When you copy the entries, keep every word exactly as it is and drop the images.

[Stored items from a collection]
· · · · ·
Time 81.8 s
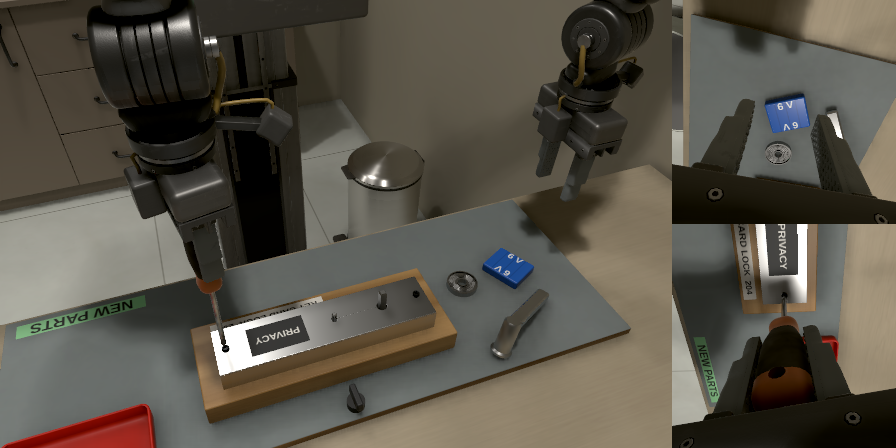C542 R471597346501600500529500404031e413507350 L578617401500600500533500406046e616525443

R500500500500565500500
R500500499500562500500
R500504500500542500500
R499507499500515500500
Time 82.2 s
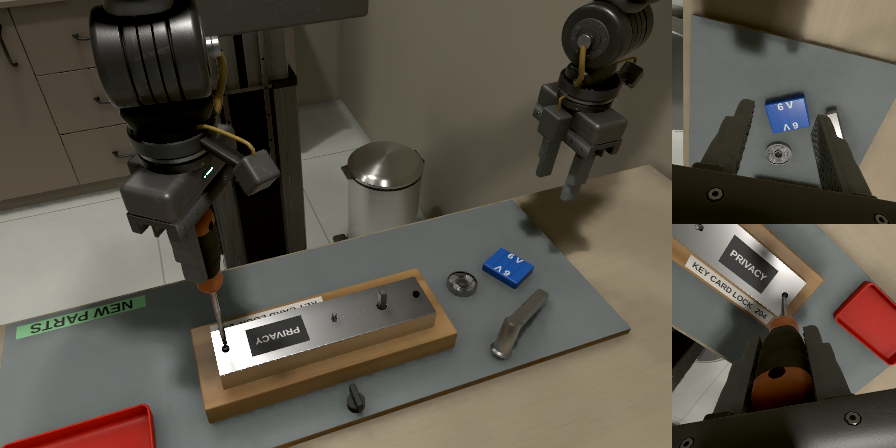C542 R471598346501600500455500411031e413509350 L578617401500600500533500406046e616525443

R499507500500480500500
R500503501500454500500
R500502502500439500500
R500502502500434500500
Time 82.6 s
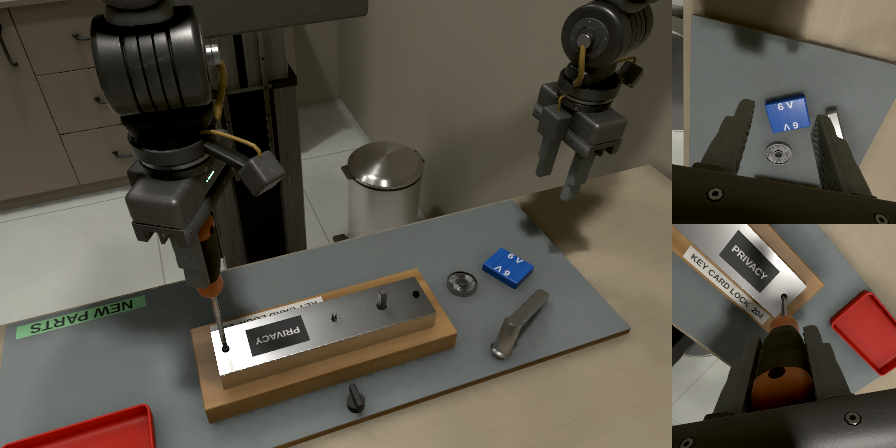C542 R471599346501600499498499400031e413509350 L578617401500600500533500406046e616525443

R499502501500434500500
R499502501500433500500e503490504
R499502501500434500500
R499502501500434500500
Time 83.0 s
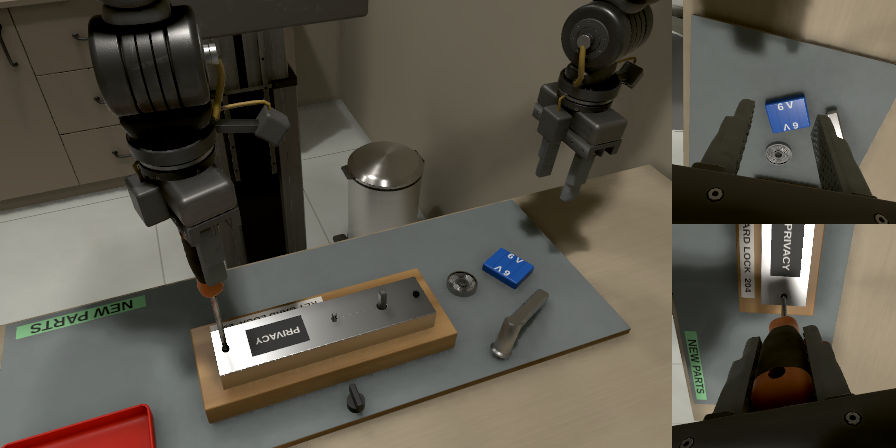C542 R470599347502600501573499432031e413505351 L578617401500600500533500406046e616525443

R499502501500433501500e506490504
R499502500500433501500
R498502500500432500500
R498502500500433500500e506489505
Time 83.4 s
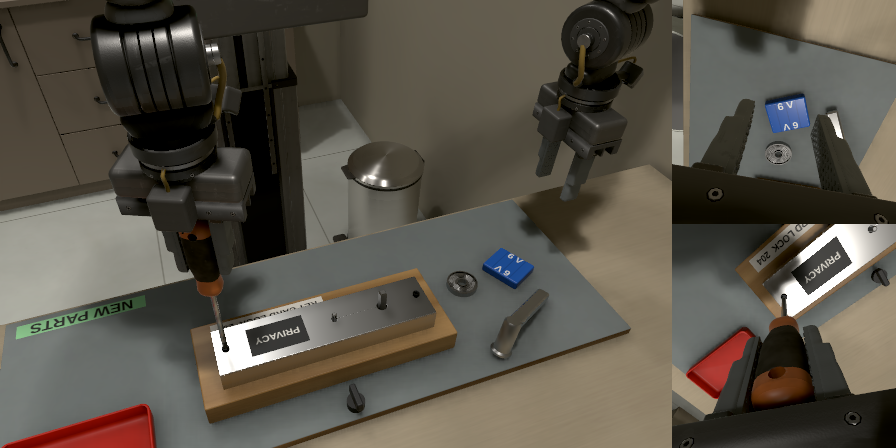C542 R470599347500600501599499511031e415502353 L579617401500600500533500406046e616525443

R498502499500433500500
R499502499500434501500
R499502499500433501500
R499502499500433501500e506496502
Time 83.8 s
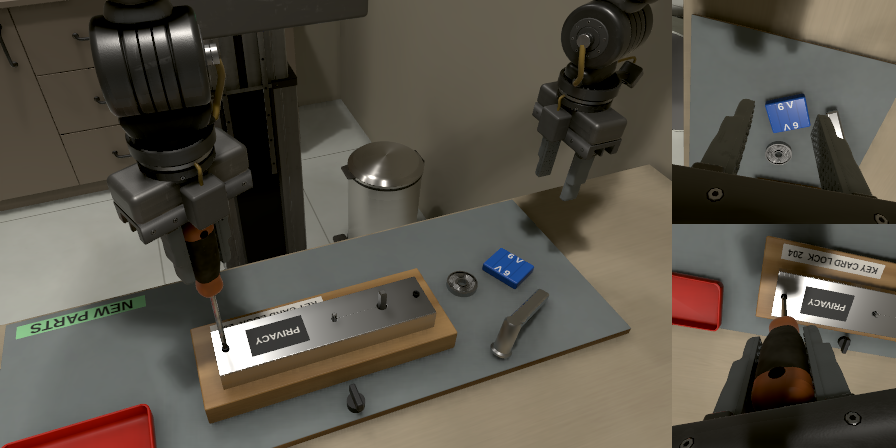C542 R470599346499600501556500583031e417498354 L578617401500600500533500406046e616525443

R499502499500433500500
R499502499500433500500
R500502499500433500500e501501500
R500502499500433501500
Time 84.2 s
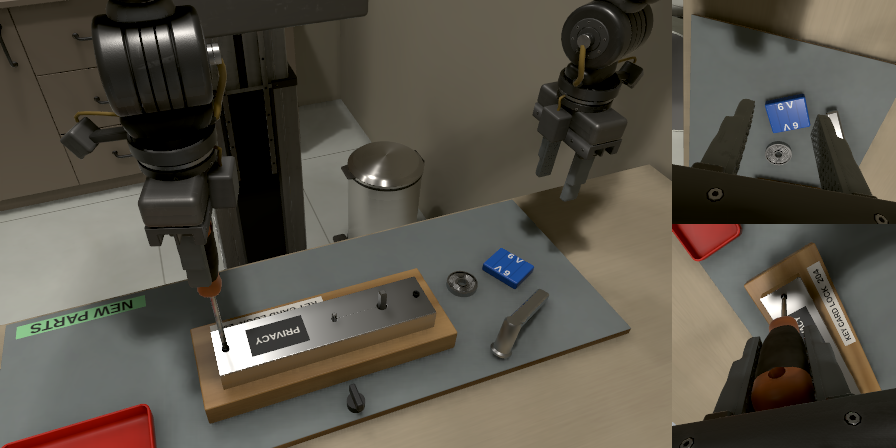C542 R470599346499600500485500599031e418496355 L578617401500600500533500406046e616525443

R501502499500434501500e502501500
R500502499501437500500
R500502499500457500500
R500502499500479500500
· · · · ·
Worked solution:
Time 81.8 s
C542 R471597346501600500529500404031e413507350 L578617401500600500533500406046e616525443

R500500500500565500500
R500500499500562500500
R500504500500542500500
R499507499500515500500
Time 82.2 s
C542 R471598346501600500455500411031e413509350 L578617401500600500533500406046e616525443

R499507500500480500500
R500503501500454500500
R500502502500439500500
R500502502500434500500
Time 82.6 s
C542 R471599346501600499498499400031e413509350 L578617401500600500533500406046e616525443

R499502501500434500500
R499502501500433500500e503490504
R499502501500434500500
R499502501500434500500
Time 83.0 s
C542 R470599347502600501573499432031e413505351 L578617401500600500533500406046e616525443

R499502501500433501500e506490504
R499502500500433501500
R498502500500432500500
R498502500500433500500e506489505
Time 83.4 s
C542 R470599347500600501599499511031e415502353 L579617401500600500533500406046e616525443

R498502499500433500500
R499502499500434501500
R499502499500433501500
R499502499500433501500e506496502
Time 83.8 s
C542 R470599346499600501556500583031e417498354 L578617401500600500533500406046e616525443

R499502499500433500500
R499502499500433500500
R500502499500433500500e501501500
R500502499500433501500
Time 84.2 s
C542 R470599346499600500485500599031e418496355 L578617401500600500533500406046e616525443

R501502499500434501500e502501500
R500502499501437500500
R500502499500457500500
R500502499500479500500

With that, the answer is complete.